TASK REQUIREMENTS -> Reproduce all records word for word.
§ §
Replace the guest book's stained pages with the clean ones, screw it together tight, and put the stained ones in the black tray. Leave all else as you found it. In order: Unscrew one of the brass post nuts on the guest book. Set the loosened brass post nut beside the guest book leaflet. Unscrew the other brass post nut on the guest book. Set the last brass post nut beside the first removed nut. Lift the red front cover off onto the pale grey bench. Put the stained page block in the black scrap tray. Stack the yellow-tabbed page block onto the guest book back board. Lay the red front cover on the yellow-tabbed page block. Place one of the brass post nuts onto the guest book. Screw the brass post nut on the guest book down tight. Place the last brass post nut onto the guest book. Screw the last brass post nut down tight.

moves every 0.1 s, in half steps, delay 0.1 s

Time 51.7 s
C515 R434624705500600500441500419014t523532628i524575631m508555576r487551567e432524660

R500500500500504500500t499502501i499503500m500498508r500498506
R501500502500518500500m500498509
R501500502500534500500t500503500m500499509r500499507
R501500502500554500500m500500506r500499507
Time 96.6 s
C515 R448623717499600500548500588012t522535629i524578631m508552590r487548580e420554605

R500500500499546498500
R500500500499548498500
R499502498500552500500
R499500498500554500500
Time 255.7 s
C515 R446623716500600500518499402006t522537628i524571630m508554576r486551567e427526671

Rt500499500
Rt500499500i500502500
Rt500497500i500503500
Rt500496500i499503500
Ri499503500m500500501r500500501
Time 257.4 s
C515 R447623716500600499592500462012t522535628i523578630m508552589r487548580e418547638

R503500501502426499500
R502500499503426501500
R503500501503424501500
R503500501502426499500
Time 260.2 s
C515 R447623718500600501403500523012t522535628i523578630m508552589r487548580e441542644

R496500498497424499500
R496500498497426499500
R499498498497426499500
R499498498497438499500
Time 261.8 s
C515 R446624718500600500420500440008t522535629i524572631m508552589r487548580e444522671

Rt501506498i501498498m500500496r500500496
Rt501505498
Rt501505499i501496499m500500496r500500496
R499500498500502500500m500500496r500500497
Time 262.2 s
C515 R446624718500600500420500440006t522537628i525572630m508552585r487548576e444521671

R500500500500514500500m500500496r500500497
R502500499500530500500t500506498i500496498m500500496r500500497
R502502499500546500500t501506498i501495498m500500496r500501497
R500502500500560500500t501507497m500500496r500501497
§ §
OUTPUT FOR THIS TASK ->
Replace the guest book's stained pages with the clean ones, screw it together tight, and put the stained ones in the black tray. Leave all else as you found it. In order: Unscrew one of the brass post nuts on the guest book. Set the loosened brass post nut beside the guest book leaflet. Unscrew the other brass post nut on the guest book. Set the last brass post nut beside the first removed nut. Lift the red front cover off onto the pale grey bench. Put the stained page block in the black scrap tray. Stack the yellow-tabbed page block onto the guest book back board. Lay the red front cover on the yellow-tabbed page block. Place one of the brass post nuts onto the guest book. Screw the brass post nut on the guest book down tight. Place the last brass post nut onto the guest book. Screw the last brass post nut down tight.

moves every 0.1 s, in half steps, delay 0.1 s

Time 51.7 s
C515 R434624705500600500441500419014t523532628i524575631m508555576r487551567e432524660

R500500500500504500500t499502501i499503500m500498508r500498506
R501500502500518500500m500498509
R501500502500534500500t500503500m500499509r500499507
R501500502500554500500m500500506r500499507
Time 96.6 s
C515 R448623717499600500548500588012t522535629i524578631m508552590r487548580e420554605

R500500500499546498500
R500500500499548498500
R499502498500552500500
R499500498500554500500
Time 255.7 s
C515 R446623716500600500518499402006t522537628i524571630m508554576r486551567e427526671

Rt500499500
Rt500499500i500502500
Rt500497500i500503500
Rt500496500i499503500
Ri499503500m500500501r500500501
Time 257.4 s
C515 R447623716500600499592500462012t522535628i523578630m508552589r487548580e418547638

R503500501502426499500
R502500499503426501500
R503500501503424501500
R503500501502426499500
Time 260.2 s
C515 R447623718500600501403500523012t522535628i523578630m508552589r487548580e441542644

R496500498497424499500
R496500498497426499500
R499498498497426499500
R499498498497438499500
Time 261.8 s
C515 R446624718500600500420500440008t522535629i524572631m508552589r487548580e444522671

Rt501506498i501498498m500500496r500500496
Rt501505498
Rt501505499i501496499m500500496r500500496
R499500498500502500500m500500496r500500497
Time 262.2 s
C515 R446624718500600500420500440006t522537628i525572630m508552585r487548576e444521671

R500500500500514500500m500500496r500500497
R502500499500530500500t500506498i500496498m500500496r500500497
R502502499500546500500t501506498i501495498m500500496r500501497
R500502500500560500500t501507497m500500496r500501497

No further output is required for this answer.